I consider myself clean, but 2 minutes feels like a long time for the washing of hands.
Mr. Germ said 2 minutes but the following advice about public restrooms seems more reasonable:
Proper hand washing techniques
Proper hand washing techniques can stop up to 90% germs from spreading. Learn how.
Dirty hands kill people! When your mother told you to go wash up before you eat, she wasn't just concerned about your tidy appearance at the table.
Well, maybe she was, but research is proving that her advice was medically sound. Proper hand washing can stop the spread of 99% of the germs that travel via droplets, and that covers a lot of nasty illnesses, including most flu viruses.
People who use public restrooms are especially susceptible to picking up germs left by others who don't practice good hygiene, but so is anyone who picks up reading material at the library, shares a keyboard with someone else, even handles a pen at a checkout counter that's been contaminated by someone with a virus.
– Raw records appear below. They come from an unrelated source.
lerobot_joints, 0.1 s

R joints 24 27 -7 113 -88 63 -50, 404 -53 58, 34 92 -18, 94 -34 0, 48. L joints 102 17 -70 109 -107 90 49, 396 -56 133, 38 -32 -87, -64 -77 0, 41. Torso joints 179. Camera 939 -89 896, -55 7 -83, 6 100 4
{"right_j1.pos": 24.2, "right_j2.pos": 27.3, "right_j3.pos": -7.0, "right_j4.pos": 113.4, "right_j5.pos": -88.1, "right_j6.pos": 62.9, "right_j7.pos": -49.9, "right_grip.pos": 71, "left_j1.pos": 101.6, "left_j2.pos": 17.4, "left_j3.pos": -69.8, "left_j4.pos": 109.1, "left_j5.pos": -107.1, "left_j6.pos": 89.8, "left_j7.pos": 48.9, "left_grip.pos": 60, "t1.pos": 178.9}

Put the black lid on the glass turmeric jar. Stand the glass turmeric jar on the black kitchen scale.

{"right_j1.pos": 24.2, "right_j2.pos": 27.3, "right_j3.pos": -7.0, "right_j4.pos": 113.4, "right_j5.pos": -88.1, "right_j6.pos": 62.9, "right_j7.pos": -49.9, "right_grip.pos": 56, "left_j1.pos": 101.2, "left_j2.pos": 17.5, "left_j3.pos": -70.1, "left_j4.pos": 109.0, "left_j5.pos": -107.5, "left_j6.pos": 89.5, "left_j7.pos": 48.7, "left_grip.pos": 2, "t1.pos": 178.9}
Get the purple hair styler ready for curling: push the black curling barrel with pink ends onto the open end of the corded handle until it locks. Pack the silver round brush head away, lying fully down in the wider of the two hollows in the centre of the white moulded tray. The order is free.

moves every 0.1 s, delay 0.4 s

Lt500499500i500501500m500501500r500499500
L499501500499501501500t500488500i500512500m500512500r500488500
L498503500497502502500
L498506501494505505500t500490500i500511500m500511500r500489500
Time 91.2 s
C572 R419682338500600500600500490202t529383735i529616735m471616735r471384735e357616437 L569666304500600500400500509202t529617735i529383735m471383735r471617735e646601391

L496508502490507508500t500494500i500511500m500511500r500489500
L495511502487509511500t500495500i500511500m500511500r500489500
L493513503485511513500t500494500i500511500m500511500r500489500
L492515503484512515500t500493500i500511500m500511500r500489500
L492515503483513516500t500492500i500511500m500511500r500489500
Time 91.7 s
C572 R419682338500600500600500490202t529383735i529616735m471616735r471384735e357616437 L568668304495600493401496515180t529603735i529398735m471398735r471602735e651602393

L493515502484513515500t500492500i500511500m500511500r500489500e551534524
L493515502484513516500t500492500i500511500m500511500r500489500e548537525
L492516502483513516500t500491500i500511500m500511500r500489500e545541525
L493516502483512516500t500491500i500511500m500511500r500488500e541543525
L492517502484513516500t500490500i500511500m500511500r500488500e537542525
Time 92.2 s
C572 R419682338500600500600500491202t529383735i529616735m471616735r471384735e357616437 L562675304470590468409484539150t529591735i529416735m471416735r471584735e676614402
One 1996 study of school children (published in Good Housekeeping, January, 1997) found that in schools where children scrubbed up thoroughly four times a day the absenteeism from colds and flu dropped nearly 70%.
Here's how to use a public washroom and keep yourself safe from the nasties others may have left behind.
First, make sure that you have access to a paper towels before you begin. This might mean turning the crank on a roller dispenser even before you turn the water on.
Wet your hand thoroughly with warm water. IMPORTANT: DO NOT TOUCH THE FAUCET OR THE HANDLES WHILE YOUR HANDS ARE WET!
Let the water run if it doesn't shut off automatically.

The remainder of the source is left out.